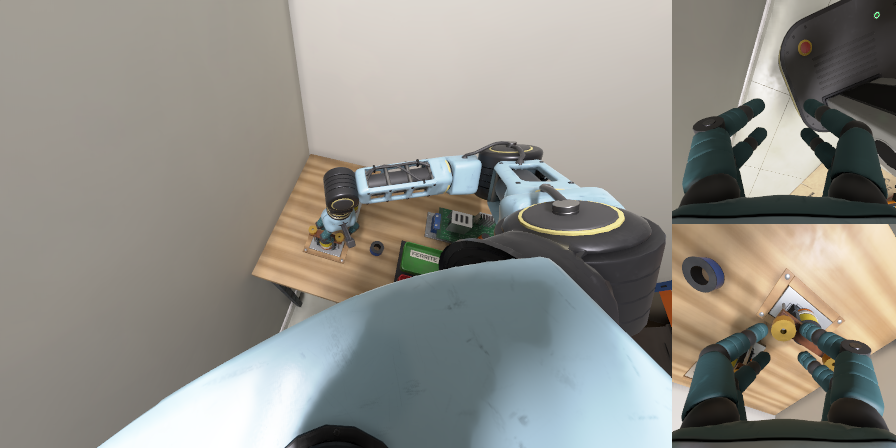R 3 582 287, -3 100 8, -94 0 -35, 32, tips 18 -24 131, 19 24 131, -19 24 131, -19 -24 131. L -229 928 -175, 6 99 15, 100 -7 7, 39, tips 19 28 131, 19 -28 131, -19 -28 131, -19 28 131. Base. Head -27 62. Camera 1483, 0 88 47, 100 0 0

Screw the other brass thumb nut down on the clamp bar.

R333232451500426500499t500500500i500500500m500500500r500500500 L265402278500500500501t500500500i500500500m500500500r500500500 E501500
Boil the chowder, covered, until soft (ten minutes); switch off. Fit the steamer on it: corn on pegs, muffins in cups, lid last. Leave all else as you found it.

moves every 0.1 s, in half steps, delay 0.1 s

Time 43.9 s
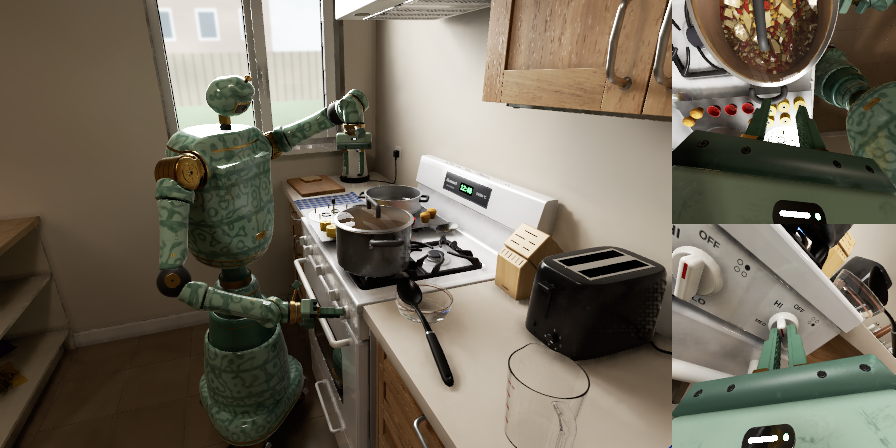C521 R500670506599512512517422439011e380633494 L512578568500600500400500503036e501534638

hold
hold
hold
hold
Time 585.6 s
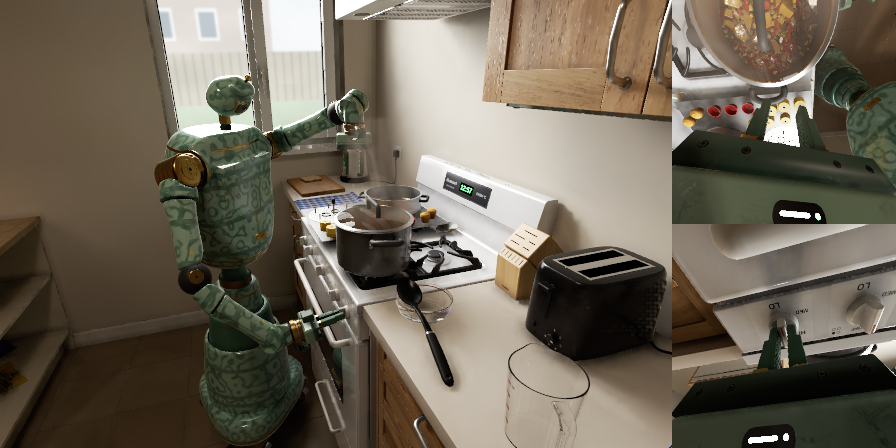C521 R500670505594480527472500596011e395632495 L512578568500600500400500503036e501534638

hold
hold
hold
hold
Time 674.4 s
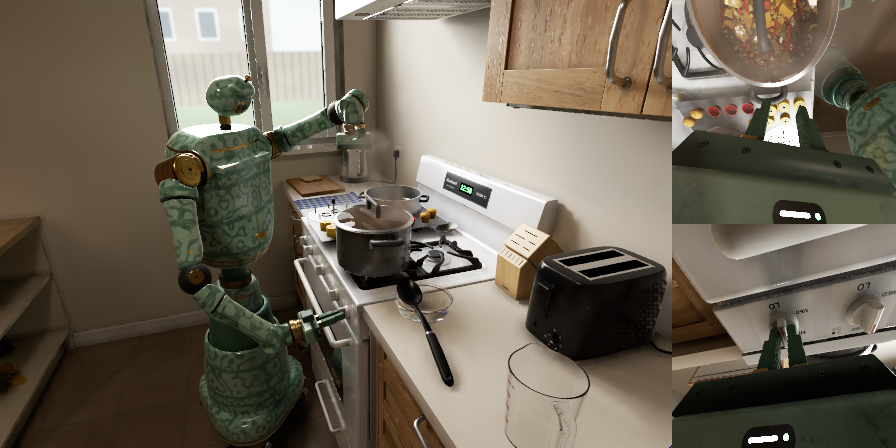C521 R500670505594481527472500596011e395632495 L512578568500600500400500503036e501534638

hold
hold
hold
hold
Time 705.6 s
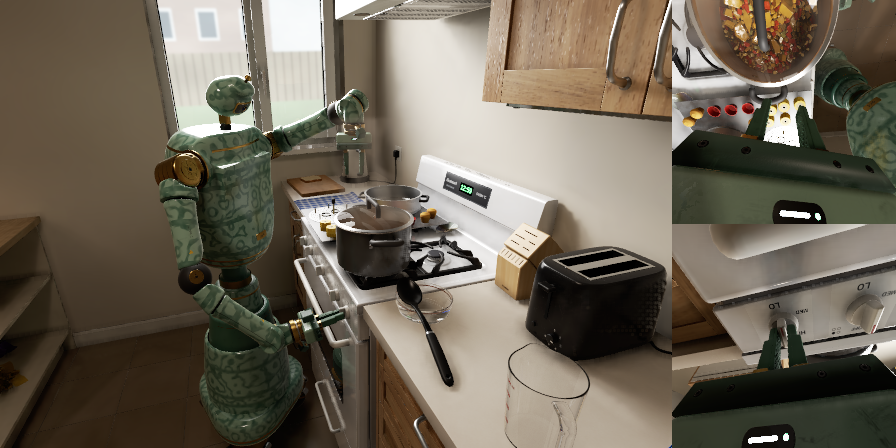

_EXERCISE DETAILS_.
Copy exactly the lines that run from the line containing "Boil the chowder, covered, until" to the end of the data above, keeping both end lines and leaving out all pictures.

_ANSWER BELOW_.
Boil the chowder, covered, until soft (ten minutes); switch off. Fit the steamer on it: corn on pegs, muffins in cups, lid last. Leave all else as you found it.

moves every 0.1 s, in half steps, delay 0.1 s

Time 43.9 s
C521 R500670506599512512517422439011e380633494 L512578568500600500400500503036e501534638

hold
hold
hold
hold
Time 585.6 s
C521 R500670505594480527472500596011e395632495 L512578568500600500400500503036e501534638

hold
hold
hold
hold
Time 674.4 s
C521 R500670505594481527472500596011e395632495 L512578568500600500400500503036e501534638

hold
hold
hold
hold
Time 705.6 s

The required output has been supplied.